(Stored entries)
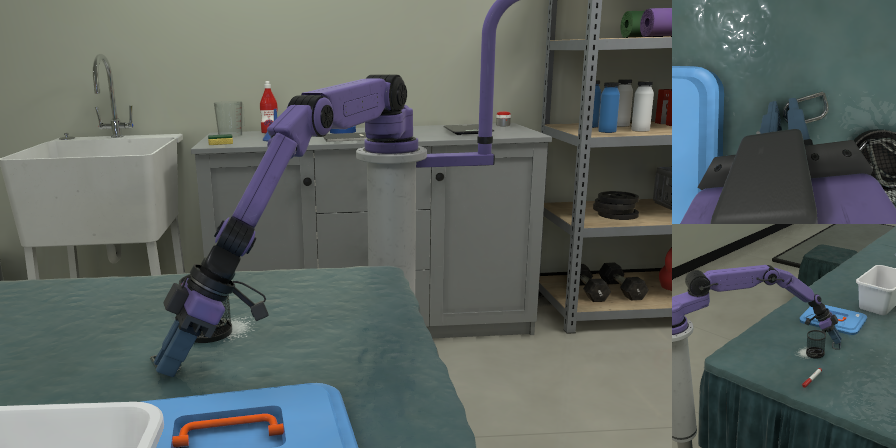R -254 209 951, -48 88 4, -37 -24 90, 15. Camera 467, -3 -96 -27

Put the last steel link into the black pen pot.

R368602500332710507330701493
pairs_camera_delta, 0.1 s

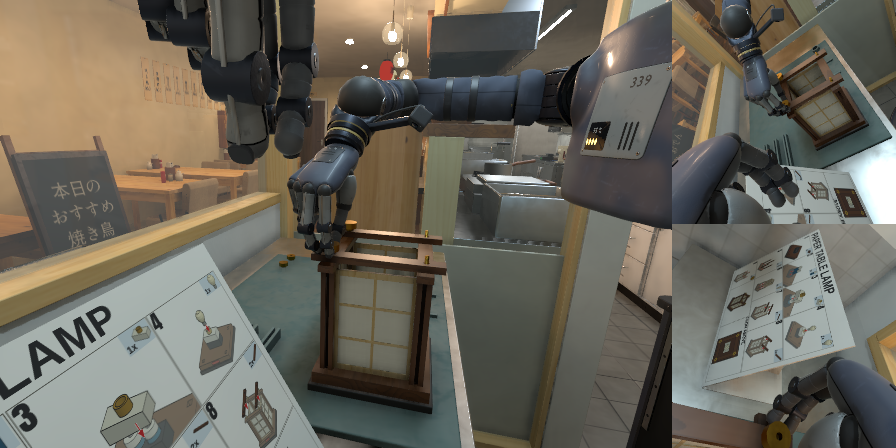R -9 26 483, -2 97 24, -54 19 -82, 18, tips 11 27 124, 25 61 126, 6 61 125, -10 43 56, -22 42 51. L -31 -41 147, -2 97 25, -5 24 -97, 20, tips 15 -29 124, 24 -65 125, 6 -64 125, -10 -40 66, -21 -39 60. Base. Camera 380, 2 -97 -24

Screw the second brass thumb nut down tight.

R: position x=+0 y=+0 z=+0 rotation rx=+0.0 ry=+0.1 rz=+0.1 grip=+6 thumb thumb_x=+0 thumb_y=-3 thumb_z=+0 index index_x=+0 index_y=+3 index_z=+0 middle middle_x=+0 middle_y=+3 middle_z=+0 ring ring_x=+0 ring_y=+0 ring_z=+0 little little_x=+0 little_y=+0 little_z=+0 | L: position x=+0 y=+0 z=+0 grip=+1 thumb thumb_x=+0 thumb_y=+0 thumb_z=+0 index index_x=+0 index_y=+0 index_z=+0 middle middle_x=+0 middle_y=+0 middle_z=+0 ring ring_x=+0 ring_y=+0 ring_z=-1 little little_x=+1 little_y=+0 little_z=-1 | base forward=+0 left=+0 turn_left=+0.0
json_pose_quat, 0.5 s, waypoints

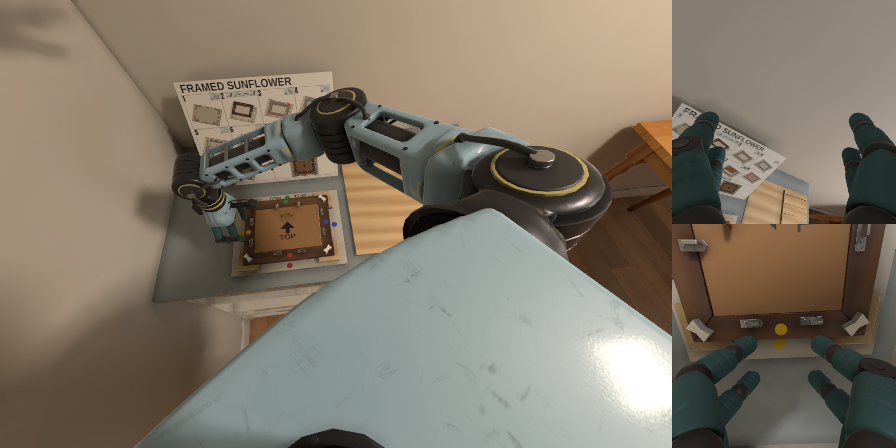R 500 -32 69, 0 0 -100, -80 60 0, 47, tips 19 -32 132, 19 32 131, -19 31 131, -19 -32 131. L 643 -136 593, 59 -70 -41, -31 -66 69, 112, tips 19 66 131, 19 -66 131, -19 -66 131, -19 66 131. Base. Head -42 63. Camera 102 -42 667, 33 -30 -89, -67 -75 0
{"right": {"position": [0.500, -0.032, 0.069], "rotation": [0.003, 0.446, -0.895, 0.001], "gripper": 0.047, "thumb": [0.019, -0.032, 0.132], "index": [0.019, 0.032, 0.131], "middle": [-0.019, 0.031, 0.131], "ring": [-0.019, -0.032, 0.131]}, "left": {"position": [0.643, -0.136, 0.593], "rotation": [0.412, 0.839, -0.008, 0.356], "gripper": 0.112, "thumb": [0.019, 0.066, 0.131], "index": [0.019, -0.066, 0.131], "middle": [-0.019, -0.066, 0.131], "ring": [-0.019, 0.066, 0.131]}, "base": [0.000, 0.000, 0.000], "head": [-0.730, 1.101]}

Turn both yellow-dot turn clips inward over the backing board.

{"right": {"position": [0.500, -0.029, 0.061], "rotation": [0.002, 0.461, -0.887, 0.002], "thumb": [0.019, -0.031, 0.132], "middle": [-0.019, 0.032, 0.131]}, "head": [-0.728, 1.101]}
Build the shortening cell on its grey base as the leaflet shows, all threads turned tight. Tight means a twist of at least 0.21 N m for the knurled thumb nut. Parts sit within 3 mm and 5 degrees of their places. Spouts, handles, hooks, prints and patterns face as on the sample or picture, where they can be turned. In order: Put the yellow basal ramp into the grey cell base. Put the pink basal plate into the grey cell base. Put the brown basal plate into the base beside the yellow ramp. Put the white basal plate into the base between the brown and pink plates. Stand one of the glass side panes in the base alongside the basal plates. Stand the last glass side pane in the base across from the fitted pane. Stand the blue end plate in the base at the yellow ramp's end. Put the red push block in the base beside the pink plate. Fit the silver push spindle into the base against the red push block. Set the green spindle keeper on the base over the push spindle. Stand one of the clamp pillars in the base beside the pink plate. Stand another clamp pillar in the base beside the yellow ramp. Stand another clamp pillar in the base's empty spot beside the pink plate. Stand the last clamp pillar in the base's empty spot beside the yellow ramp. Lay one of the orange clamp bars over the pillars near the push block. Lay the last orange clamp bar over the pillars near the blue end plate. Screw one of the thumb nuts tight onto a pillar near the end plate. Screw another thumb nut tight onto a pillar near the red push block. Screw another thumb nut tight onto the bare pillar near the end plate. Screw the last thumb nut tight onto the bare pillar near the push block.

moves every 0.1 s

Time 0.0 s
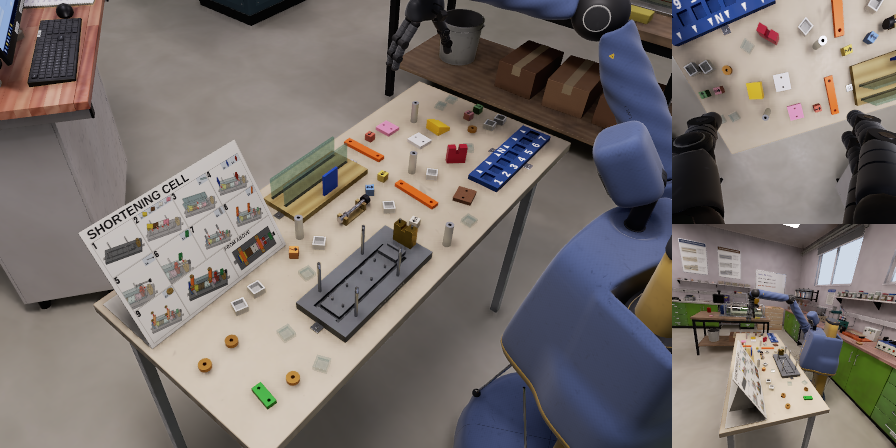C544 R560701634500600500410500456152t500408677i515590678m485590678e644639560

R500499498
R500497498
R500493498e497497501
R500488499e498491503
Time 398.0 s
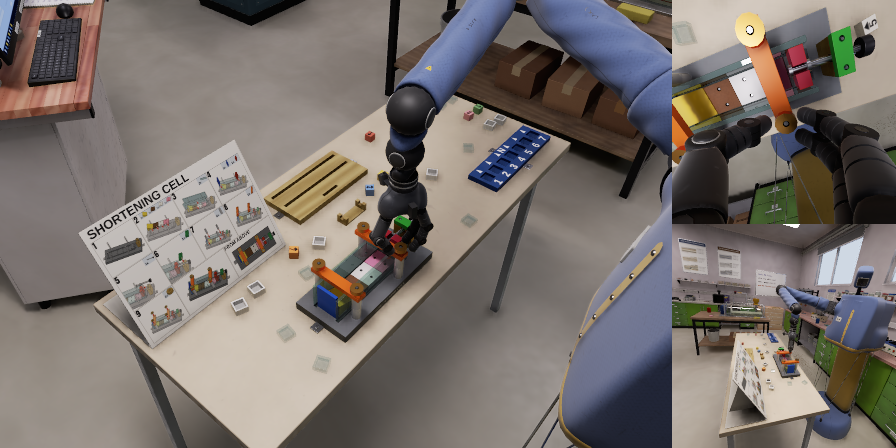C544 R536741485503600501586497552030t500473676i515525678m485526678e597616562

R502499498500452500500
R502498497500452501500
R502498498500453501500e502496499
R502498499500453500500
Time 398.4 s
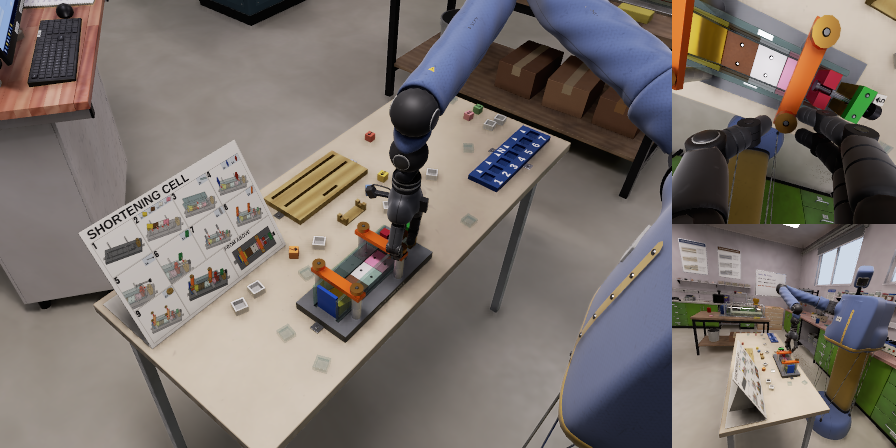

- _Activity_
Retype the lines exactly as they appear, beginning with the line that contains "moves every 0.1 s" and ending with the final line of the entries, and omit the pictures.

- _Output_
moves every 0.1 s

Time 0.0 s
C544 R560701634500600500410500456152t500408677i515590678m485590678e644639560

R500499498
R500497498
R500493498e497497501
R500488499e498491503
Time 398.0 s
C544 R536741485503600501586497552030t500473676i515525678m485526678e597616562

R502499498500452500500
R502498497500452501500
R502498498500453501500e502496499
R502498499500453500500
Time 398.4 s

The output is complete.